Question

Least value of $\frac{x^{2}y^{2}-2x^{2}y+2x^{2}+2xy-2x+1}{x^{2}y+x}$ is $\lambda$, then {where x,y $\in$ R$^{+}$, x$^{2}$y + x $\neq$ 0}

• A. $\lambda \in (0,1)$
• B. $\lambda \in [1,3)$
• C. $\lambda \in [3,4]$
• D. $\lambda \in (4,7)$

Answer 1

Answer: (A)

(A)

Answer 2

The given expression is $E = \frac{x^{2}y^{2}-2x^{2}y+2x^{2}+2xy-2x+1}{x^{2}y+x}$.

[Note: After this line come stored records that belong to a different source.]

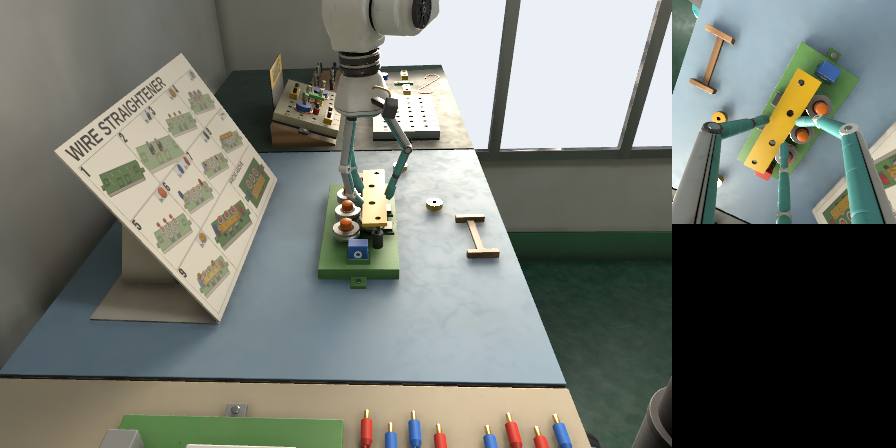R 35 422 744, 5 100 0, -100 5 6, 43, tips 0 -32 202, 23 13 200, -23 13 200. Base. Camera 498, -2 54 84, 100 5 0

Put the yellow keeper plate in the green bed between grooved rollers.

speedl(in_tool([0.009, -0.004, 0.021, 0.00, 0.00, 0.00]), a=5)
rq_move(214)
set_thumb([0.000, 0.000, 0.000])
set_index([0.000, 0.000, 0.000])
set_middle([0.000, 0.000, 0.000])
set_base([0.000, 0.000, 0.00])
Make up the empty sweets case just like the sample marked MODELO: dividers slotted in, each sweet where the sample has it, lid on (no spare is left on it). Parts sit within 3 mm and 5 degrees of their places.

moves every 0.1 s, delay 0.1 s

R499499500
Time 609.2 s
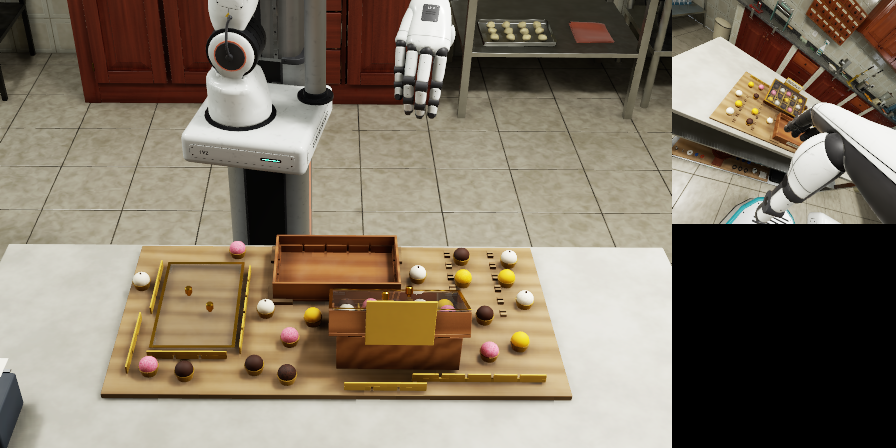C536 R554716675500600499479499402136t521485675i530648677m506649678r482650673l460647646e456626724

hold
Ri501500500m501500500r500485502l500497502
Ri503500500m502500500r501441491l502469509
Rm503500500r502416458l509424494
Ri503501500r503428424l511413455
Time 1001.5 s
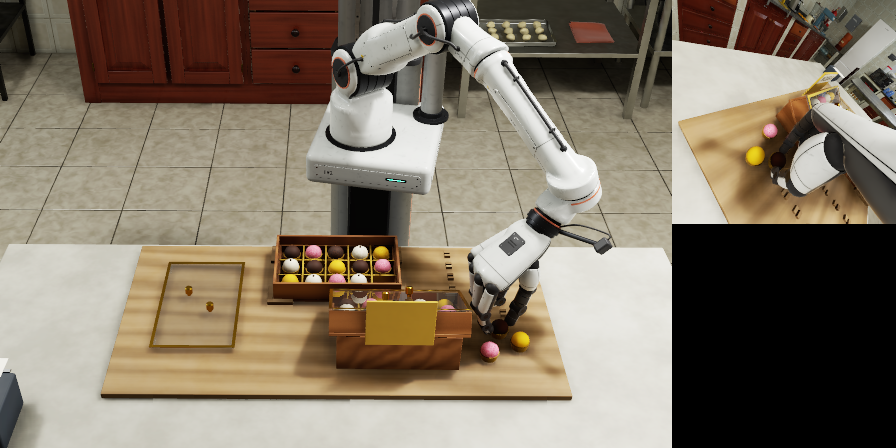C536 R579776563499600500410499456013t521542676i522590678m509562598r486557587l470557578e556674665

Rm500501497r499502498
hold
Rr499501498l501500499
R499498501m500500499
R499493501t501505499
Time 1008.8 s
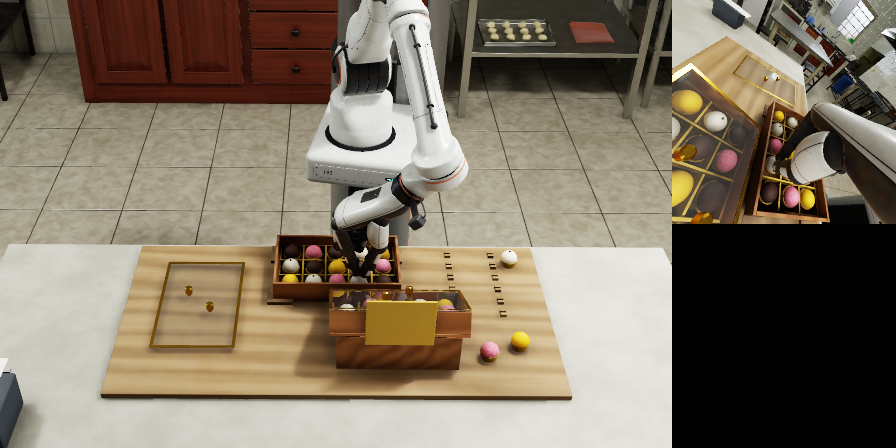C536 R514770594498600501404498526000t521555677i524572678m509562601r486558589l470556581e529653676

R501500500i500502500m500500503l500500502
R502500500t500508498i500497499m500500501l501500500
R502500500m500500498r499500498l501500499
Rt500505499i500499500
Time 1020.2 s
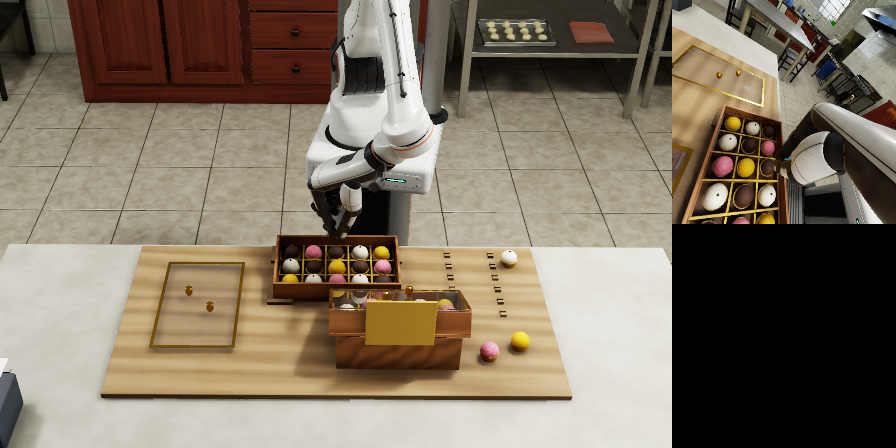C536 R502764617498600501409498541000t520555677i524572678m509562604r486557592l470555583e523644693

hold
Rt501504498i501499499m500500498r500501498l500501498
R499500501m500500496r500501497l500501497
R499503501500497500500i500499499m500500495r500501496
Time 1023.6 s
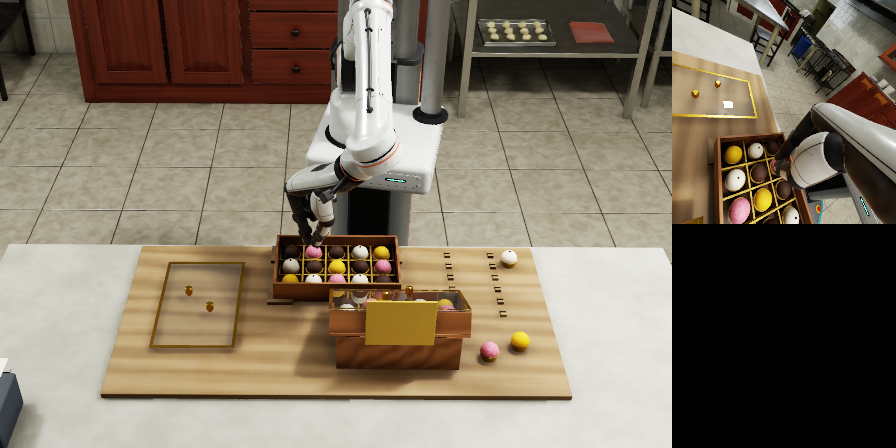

The numerator can be factored as: $x^{2}y^{2}-2x^{2}y+2x^{2}+2xy-2x+1 = (x^2y^2+2xy+1) - 2x^2y - 2x + 2x^2 = (xy+1)^2 - 2x(xy+1) + 2x^2$.

The denominator is $x^2y+x = x(xy+1)$.

So, the expression becomes: $E = \frac{(xy+1)^2 - 2x(xy+1) + 2x^2}{x(xy+1)} = \frac{(xy+1)^2}{x(xy+1)} - \frac{2x(xy+1)}{x(xy+1)} + \frac{2x^2}{x(xy+1)} = \frac{xy+1}{x} - 2 + \frac{2x}{xy+1}$

Let $A = \frac{xy+1}{x}$. Since $x, y \in \mathbb{R}^{+}$, $x > 0$ and $y > 0$. Therefore, $xy > 0$, so $xy+1 > 1$. Since $x > 0$, $A = \frac{xy+1}{x} > 0$.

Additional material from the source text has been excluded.